The work at Bell Labs that yielded the semiconductor technology that's at the root of everything that we see as valuable today, was being done without the very microchips that were born due to the invention of the transistor. The world's most valuable company - Apple - puts computer chips inside boxes with a picture of a piece of half-eaten fruit on the outside.

So, now, what is the result, today?

Well, a bunch of geeks meet up to discuss how to address the crises that face humanity, using information technology. Then, tellingly, it turns out that it's all fake. It's all utter bullshit. It's all vapourware crap.

The I Sea app epitomises everything about the false promise of the information technology age for me, where complete fucktard "social media marketing" experts and ad-agency douchebags, who couldn't organise a piss up in a brewery, simply concoct some toxic vapourware bullshit that they know will be newsworthy (i.e. clickbait).

Yes, we can all imagine some pretty funky stuff, but it's science fiction not science fact.

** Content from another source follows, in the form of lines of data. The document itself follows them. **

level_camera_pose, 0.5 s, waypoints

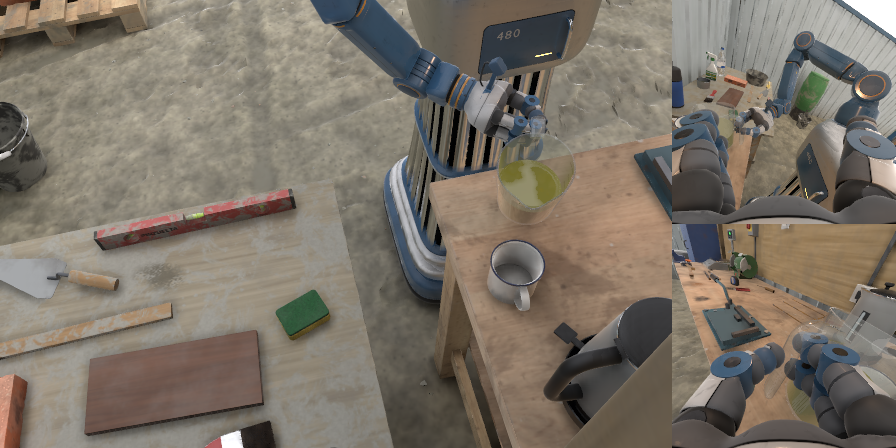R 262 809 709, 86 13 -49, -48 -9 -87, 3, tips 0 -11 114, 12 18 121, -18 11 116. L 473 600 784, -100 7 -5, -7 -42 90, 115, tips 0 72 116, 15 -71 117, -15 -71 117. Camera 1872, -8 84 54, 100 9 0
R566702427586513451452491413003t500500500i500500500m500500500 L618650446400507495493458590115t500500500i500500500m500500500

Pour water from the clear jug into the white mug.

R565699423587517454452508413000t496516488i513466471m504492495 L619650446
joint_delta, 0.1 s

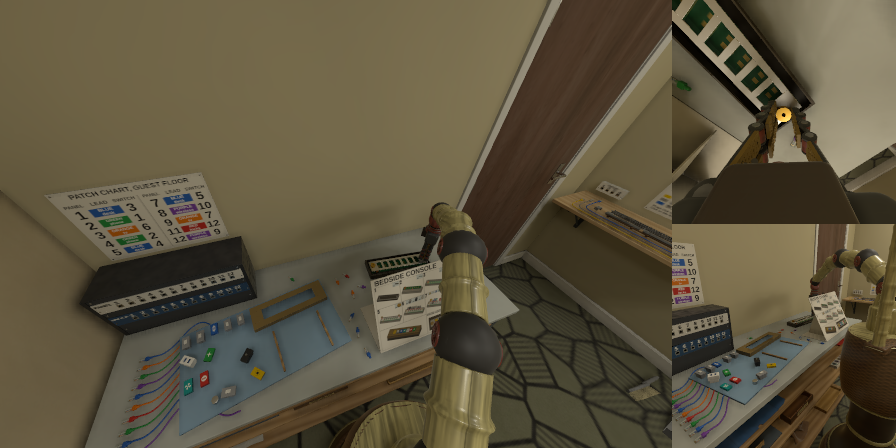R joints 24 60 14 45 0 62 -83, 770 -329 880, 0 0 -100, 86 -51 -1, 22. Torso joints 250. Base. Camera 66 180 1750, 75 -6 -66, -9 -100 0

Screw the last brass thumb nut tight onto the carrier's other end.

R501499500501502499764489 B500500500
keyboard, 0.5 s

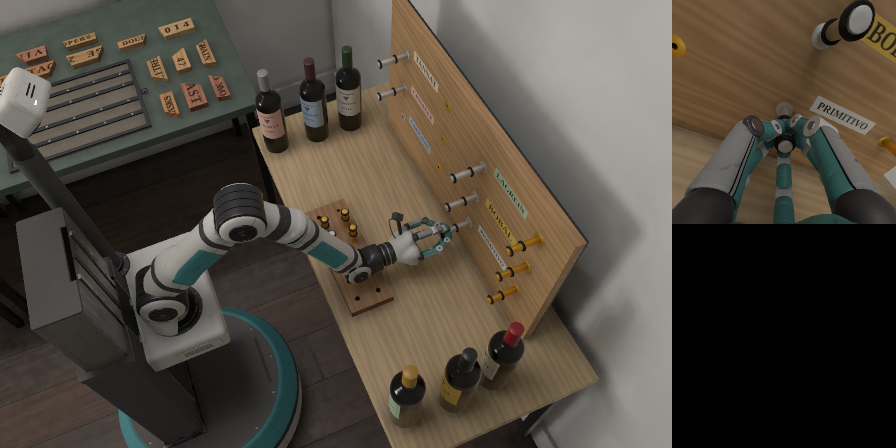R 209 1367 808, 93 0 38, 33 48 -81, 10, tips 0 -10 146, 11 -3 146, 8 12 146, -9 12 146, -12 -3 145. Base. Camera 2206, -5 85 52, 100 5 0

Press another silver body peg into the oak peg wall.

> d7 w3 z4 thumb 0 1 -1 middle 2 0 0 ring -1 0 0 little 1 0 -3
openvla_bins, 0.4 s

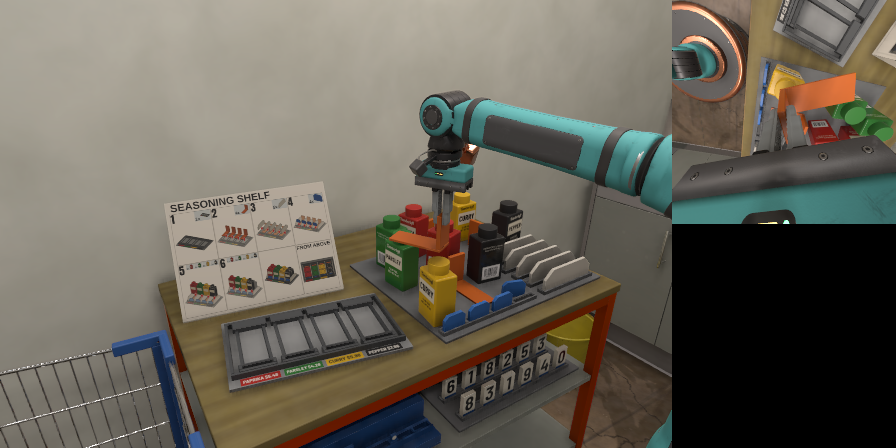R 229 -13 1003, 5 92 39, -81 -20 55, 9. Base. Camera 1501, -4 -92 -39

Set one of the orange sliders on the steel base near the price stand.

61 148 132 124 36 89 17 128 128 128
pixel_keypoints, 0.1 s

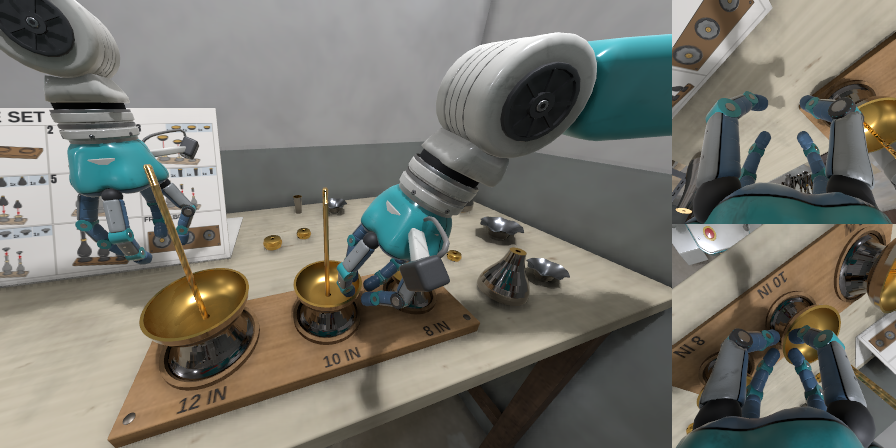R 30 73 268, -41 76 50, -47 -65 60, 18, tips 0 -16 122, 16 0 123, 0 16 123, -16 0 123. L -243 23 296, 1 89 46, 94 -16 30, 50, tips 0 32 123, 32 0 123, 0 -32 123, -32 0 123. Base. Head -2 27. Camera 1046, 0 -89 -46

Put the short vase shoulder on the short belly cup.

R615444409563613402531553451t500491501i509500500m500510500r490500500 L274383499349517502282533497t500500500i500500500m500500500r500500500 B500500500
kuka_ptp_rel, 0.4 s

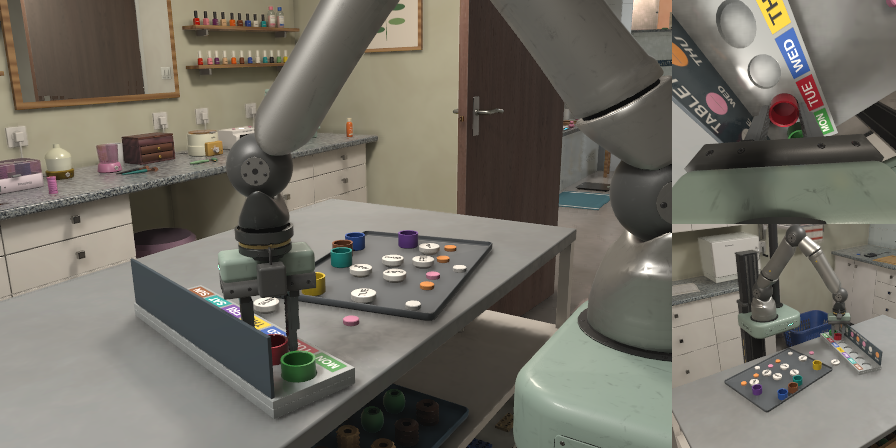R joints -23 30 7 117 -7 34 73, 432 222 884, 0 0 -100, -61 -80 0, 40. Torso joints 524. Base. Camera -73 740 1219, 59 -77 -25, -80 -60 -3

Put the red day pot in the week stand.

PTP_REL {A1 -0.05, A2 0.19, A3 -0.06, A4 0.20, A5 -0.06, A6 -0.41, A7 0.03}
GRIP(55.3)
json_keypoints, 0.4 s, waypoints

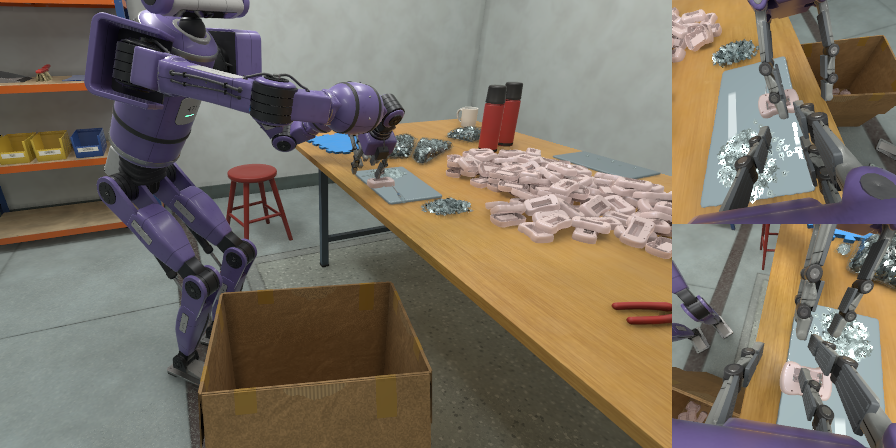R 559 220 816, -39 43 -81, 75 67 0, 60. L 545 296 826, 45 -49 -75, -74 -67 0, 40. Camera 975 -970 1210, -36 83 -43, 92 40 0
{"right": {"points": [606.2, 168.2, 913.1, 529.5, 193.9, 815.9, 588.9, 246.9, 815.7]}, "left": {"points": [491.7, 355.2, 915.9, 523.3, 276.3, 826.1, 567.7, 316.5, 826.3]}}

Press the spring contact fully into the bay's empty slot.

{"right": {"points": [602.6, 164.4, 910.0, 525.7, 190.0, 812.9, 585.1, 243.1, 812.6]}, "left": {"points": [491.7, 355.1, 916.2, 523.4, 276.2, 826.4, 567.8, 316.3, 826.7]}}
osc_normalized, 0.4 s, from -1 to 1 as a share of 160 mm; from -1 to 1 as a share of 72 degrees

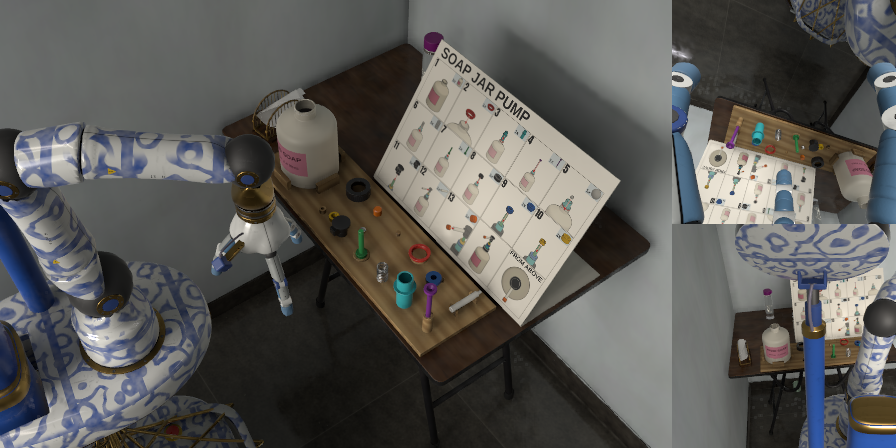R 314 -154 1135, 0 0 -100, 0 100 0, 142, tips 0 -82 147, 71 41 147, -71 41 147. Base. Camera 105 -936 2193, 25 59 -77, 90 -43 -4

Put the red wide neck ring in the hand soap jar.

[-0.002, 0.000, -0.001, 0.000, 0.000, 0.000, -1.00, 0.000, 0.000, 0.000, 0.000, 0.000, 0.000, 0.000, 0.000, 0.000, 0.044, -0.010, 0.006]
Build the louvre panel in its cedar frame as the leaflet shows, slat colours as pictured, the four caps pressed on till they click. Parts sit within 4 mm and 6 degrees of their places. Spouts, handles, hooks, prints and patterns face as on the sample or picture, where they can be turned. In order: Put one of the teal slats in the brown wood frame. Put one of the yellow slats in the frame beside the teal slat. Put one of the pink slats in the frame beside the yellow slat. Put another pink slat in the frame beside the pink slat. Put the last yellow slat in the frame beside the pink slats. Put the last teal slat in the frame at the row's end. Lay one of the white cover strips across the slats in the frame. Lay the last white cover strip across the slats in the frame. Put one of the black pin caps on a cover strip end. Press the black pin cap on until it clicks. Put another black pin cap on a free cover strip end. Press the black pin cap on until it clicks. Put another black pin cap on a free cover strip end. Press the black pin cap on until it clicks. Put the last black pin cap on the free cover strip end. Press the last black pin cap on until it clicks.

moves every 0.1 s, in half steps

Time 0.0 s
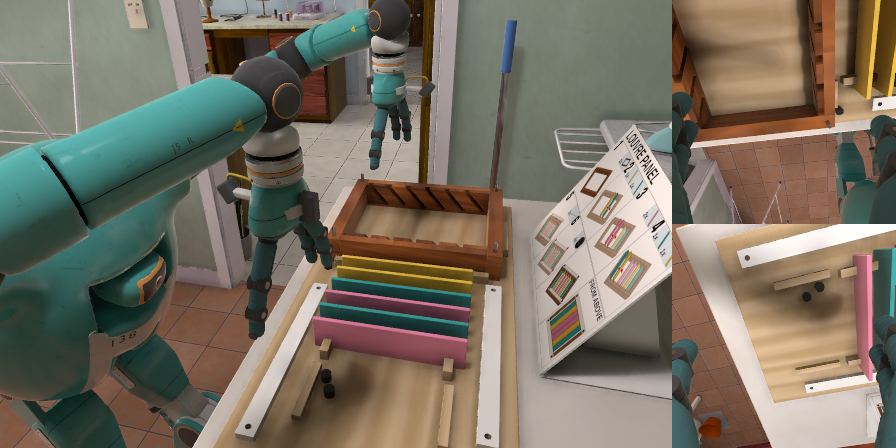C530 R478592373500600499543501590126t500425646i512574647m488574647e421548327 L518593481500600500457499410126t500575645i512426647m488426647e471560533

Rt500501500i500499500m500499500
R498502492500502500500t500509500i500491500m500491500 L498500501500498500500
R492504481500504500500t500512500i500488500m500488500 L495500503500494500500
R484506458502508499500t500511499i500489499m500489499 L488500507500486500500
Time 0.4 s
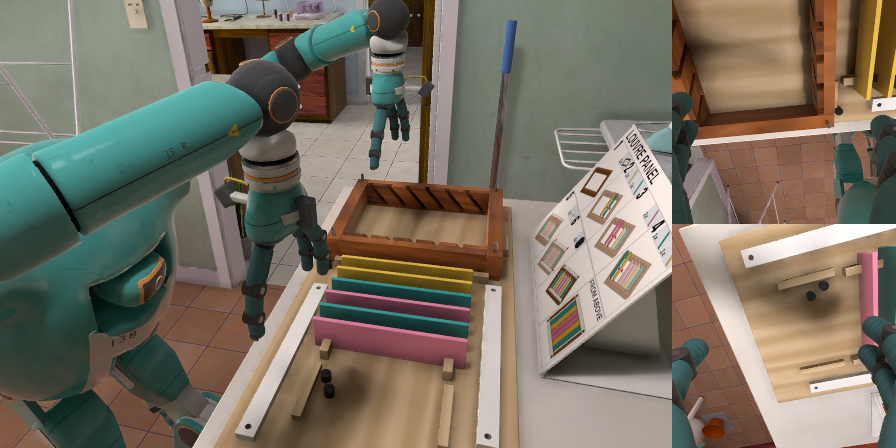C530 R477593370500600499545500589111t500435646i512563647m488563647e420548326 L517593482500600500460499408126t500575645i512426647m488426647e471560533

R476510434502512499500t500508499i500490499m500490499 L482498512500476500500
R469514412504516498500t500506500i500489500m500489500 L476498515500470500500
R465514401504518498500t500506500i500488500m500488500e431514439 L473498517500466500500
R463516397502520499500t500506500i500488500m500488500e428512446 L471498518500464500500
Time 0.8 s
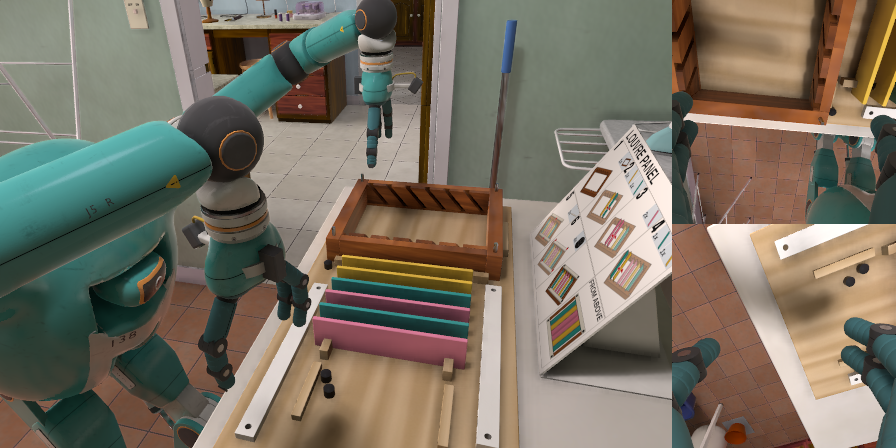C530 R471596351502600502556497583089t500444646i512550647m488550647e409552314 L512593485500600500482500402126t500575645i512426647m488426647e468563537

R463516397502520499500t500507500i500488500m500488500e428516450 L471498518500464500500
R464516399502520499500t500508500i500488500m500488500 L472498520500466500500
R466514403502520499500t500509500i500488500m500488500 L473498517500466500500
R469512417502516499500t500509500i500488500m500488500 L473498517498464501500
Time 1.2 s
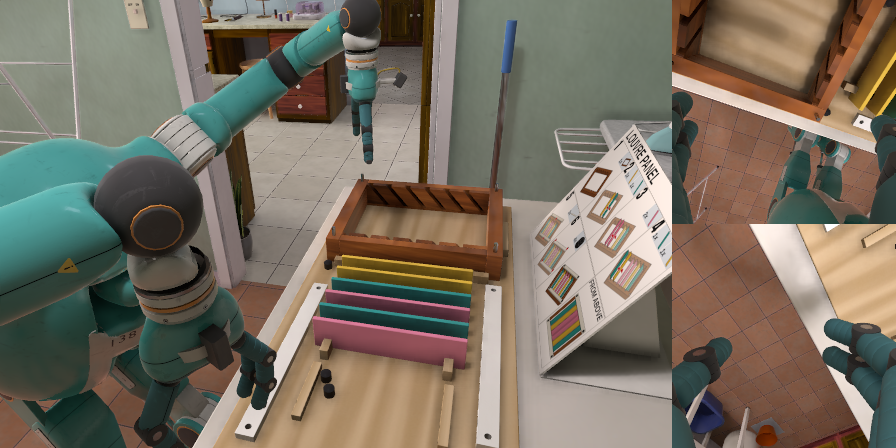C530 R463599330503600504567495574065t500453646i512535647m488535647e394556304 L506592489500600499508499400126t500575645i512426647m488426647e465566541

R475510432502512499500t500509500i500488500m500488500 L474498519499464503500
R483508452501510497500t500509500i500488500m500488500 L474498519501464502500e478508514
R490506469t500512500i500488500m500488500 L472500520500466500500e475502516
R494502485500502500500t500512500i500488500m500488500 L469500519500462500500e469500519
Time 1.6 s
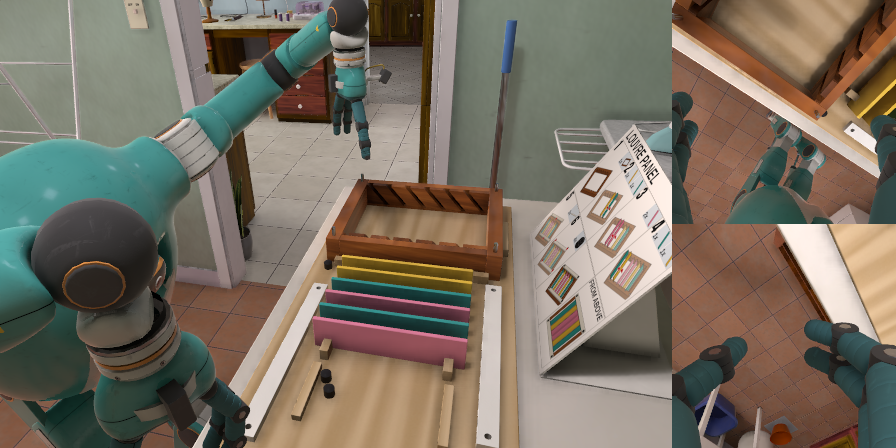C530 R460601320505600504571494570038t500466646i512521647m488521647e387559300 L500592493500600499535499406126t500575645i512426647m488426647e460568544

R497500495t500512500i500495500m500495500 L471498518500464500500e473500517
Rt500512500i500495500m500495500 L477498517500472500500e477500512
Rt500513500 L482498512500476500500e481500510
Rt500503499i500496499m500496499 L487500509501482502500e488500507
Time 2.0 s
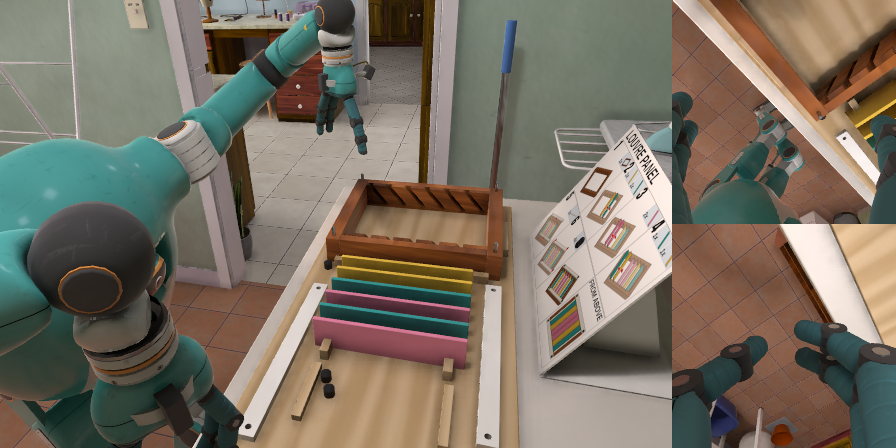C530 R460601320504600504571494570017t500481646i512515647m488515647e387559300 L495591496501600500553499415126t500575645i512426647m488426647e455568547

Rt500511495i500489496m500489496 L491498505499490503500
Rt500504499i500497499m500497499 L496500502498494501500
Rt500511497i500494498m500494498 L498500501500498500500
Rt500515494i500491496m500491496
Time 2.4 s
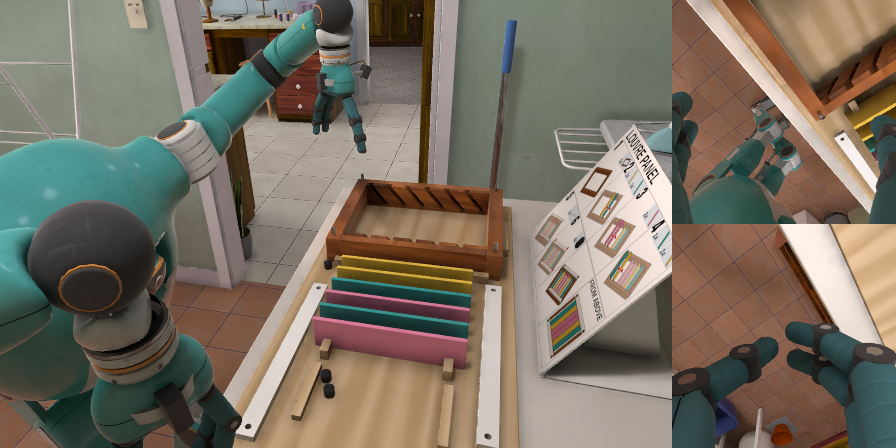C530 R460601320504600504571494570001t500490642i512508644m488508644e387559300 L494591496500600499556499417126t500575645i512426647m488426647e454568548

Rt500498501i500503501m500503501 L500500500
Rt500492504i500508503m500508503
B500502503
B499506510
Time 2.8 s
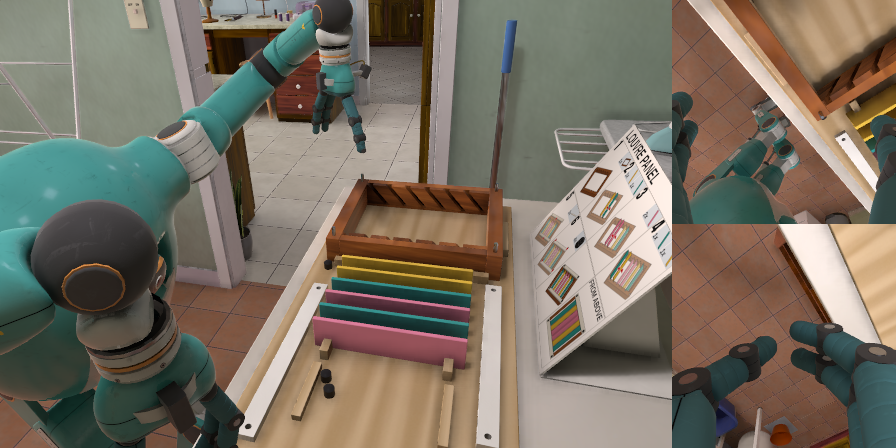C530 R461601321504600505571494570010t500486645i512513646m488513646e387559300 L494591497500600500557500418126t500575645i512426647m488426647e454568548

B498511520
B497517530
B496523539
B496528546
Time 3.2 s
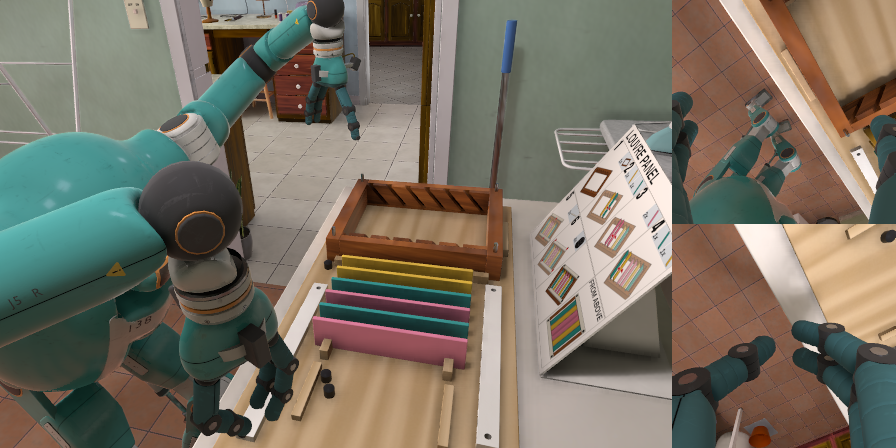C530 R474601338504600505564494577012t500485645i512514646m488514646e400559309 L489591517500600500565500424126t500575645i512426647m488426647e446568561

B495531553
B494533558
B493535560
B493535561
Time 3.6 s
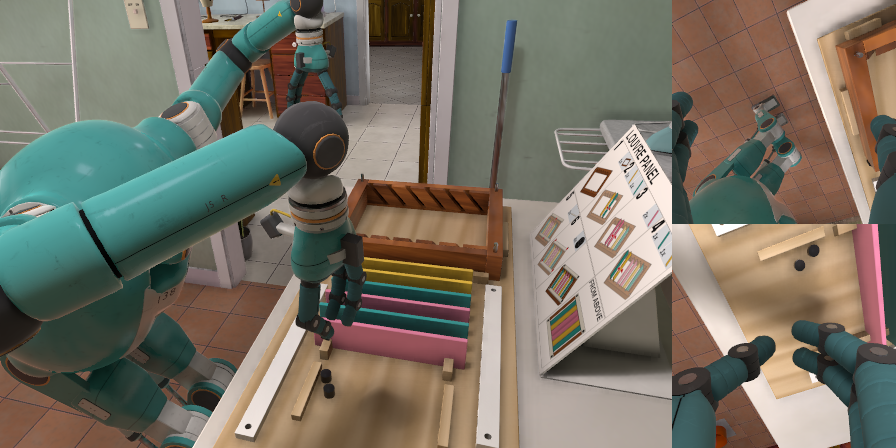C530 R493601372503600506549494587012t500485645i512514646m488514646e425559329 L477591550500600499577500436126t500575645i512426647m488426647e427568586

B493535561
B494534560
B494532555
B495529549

When all the posturing and hypothesising and dreaming is done, there are relatively few actual engineers out there who can tell you what can and can't be done with technology.

At the end of the day, we're talking about computer systems that were created to be some kind of automated abacus. The computers we have today were invented to count beans. The computers we have today are very good if you want to do some kind of compound interest calculation, but they're not going to solve world hunger. We already did that when we invented the tractor, combine harvester, fertiliser and insecticide.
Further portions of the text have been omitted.